Desde o ataque dos Estados Unidos contra as cidades de Hiroshima e Nagasaki em 1945, o poder destrutivo das armas atômicas não foi usado diretamente em novas guerras, mas a mera existência dessas armas mudou o mundo, dividindo-o em grupos com armas nucleares. estados e todos os outros.
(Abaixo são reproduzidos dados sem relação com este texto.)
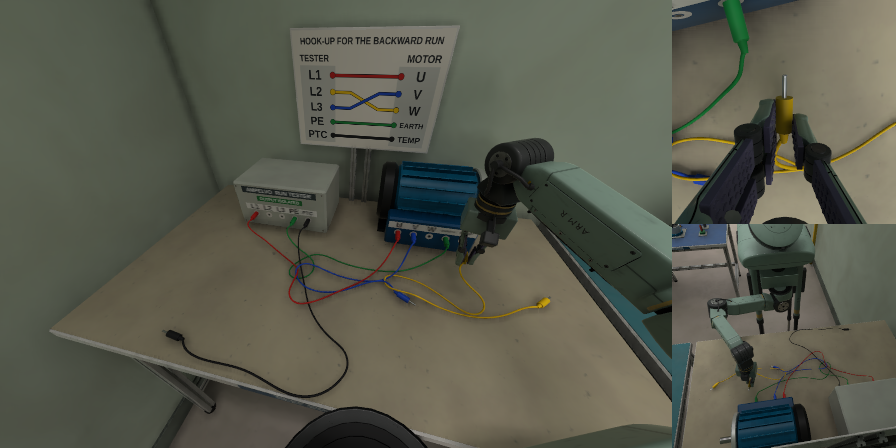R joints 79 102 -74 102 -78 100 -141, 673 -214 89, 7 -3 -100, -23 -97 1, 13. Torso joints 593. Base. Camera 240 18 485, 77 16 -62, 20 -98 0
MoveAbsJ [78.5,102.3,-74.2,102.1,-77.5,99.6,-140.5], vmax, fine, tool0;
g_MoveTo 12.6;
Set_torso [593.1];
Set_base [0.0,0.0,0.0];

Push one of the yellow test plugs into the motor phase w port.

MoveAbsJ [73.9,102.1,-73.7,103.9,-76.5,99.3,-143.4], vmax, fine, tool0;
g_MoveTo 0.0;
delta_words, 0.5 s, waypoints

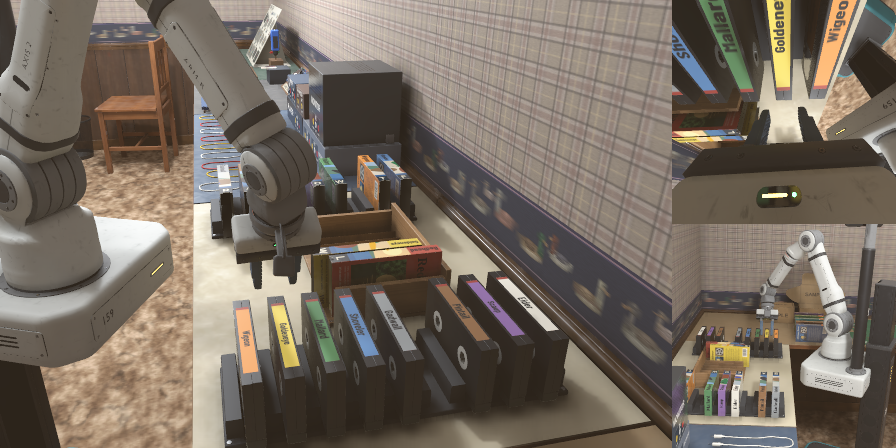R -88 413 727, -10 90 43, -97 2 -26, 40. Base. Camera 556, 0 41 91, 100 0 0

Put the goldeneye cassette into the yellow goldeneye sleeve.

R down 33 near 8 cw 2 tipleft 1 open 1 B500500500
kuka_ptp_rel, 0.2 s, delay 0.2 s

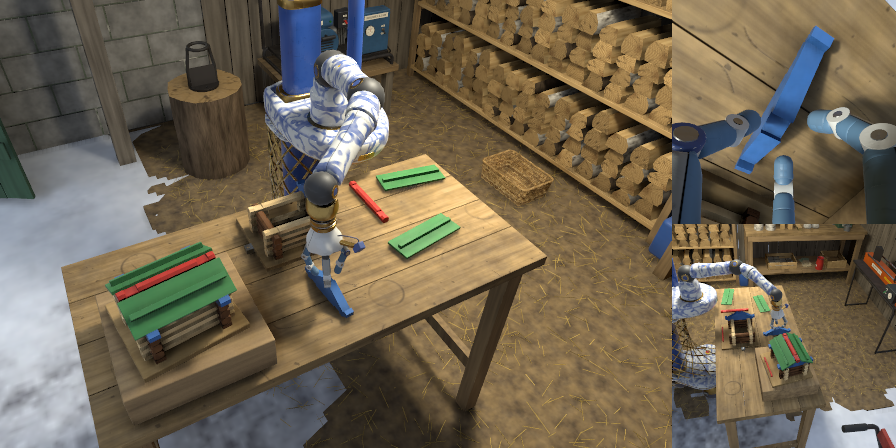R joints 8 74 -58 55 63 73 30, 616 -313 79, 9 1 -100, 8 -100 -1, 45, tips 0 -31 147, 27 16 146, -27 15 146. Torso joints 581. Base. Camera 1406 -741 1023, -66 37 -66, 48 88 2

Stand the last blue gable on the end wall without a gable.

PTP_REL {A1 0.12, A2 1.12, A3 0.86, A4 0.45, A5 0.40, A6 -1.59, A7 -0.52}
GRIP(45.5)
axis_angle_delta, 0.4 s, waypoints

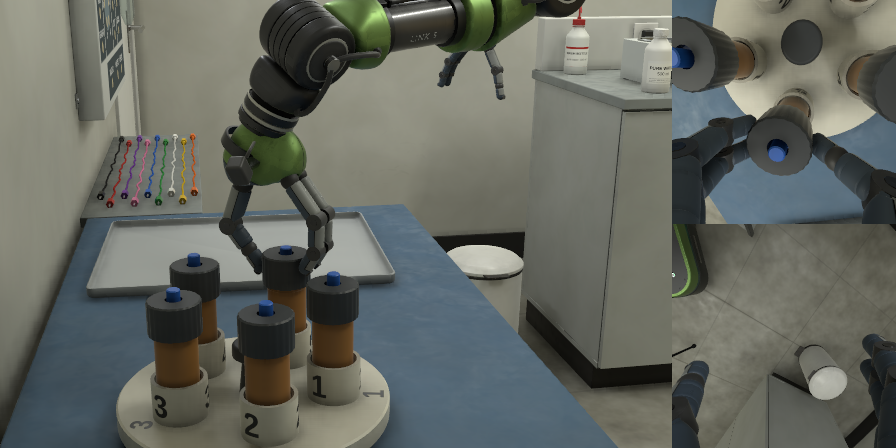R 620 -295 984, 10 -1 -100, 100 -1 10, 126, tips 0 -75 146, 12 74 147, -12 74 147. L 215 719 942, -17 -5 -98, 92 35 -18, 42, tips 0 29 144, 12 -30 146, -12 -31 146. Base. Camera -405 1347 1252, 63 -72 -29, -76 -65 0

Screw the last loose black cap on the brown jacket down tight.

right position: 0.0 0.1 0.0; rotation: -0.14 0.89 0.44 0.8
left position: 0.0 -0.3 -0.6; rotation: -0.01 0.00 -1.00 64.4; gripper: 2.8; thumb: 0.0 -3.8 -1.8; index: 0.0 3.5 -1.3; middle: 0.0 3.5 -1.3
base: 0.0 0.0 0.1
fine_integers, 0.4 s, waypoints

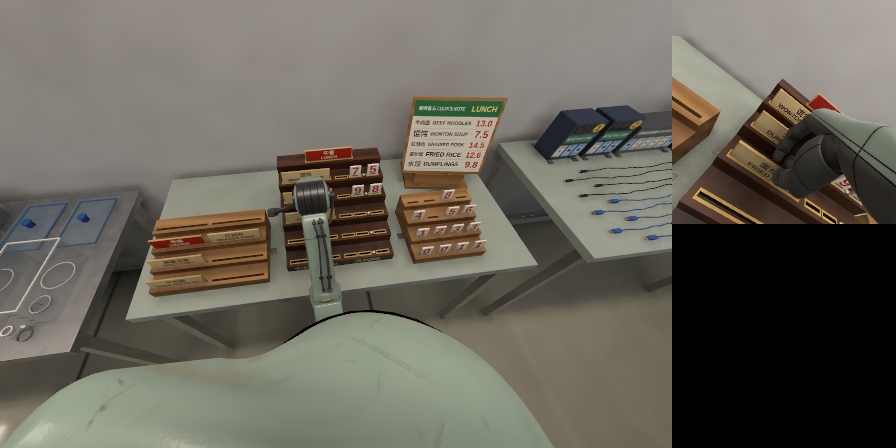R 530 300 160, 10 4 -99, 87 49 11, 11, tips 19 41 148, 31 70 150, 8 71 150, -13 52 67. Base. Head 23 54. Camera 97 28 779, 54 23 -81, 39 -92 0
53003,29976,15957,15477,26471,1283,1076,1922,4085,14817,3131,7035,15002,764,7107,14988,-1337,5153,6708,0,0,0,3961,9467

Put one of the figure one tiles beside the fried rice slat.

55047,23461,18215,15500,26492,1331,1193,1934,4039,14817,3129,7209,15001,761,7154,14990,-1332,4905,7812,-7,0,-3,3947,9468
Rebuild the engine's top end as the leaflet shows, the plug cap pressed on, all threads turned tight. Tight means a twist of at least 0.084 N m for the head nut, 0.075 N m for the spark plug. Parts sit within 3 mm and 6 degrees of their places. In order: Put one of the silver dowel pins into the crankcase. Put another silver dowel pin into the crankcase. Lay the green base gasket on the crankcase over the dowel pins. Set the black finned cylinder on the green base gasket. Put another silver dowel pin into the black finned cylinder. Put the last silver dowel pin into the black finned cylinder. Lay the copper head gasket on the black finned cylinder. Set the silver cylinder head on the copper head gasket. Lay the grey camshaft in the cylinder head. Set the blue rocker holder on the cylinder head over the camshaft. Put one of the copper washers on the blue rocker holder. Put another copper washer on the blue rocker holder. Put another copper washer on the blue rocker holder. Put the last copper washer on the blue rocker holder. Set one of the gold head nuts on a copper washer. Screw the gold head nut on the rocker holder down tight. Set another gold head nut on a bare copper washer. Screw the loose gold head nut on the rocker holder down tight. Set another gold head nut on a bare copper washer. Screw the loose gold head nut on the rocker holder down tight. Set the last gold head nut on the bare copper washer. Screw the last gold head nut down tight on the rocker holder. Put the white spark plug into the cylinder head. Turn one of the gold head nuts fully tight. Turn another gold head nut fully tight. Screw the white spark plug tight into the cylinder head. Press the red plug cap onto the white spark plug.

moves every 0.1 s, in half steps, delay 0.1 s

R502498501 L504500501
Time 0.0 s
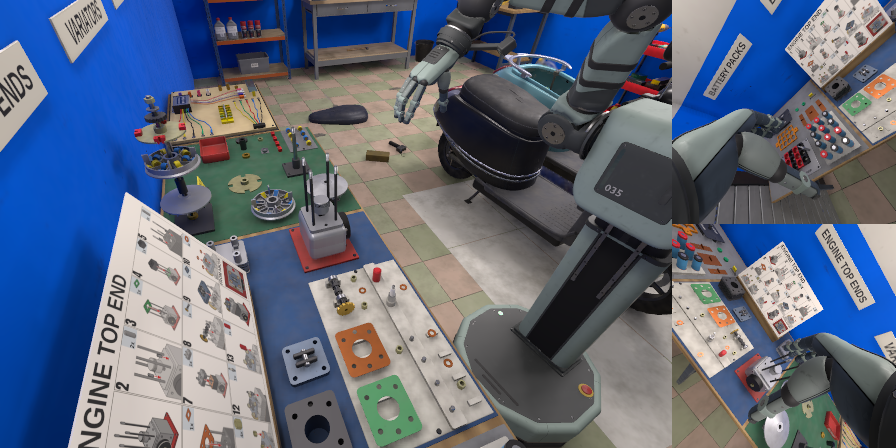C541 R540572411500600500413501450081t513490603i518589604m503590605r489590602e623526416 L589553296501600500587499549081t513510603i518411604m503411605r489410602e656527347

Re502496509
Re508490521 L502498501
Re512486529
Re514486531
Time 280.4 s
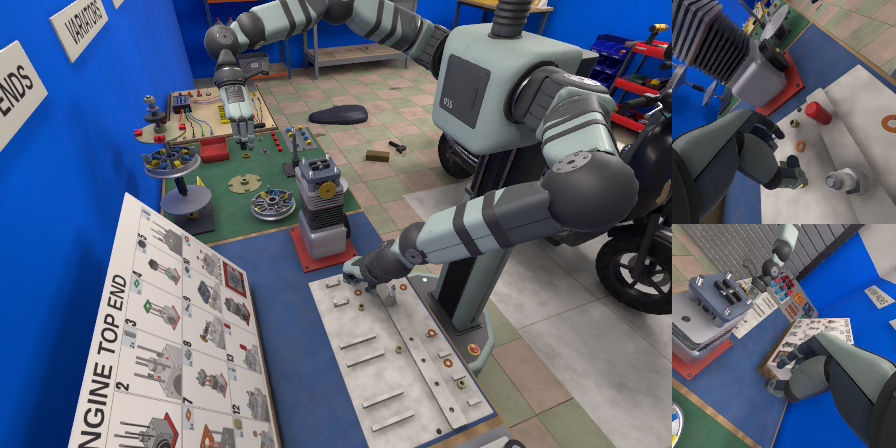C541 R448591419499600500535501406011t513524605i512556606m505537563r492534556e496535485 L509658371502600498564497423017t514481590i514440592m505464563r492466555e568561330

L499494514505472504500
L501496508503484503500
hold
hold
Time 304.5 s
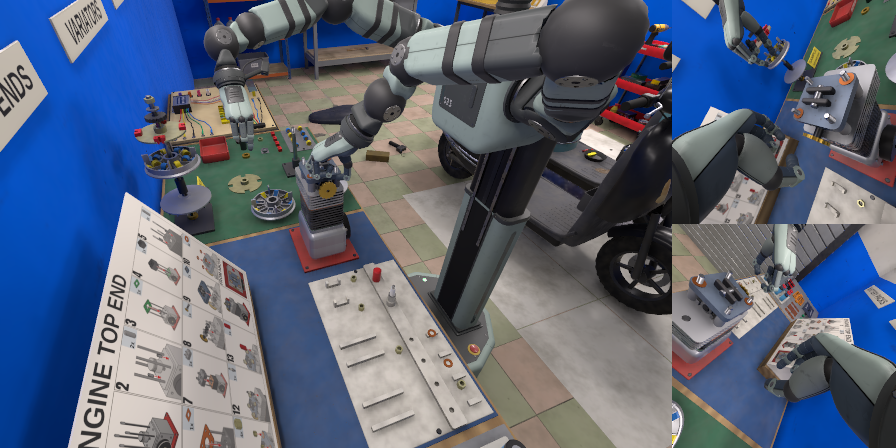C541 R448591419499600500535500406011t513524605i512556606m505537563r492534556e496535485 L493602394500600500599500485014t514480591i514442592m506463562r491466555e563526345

A duração indefinida dessa situação foi confirmada pelo poder de veto conferido a cinco países no Conselho de Segurança da ONU e seu reconhecimento exclusivo como “Estados com armas nucleares” pelo Tratado de Não Proliferação de Armas Nucleares, que não tem um caráter claro e juridicamente vinculativo disposições para a eliminação de tais armas.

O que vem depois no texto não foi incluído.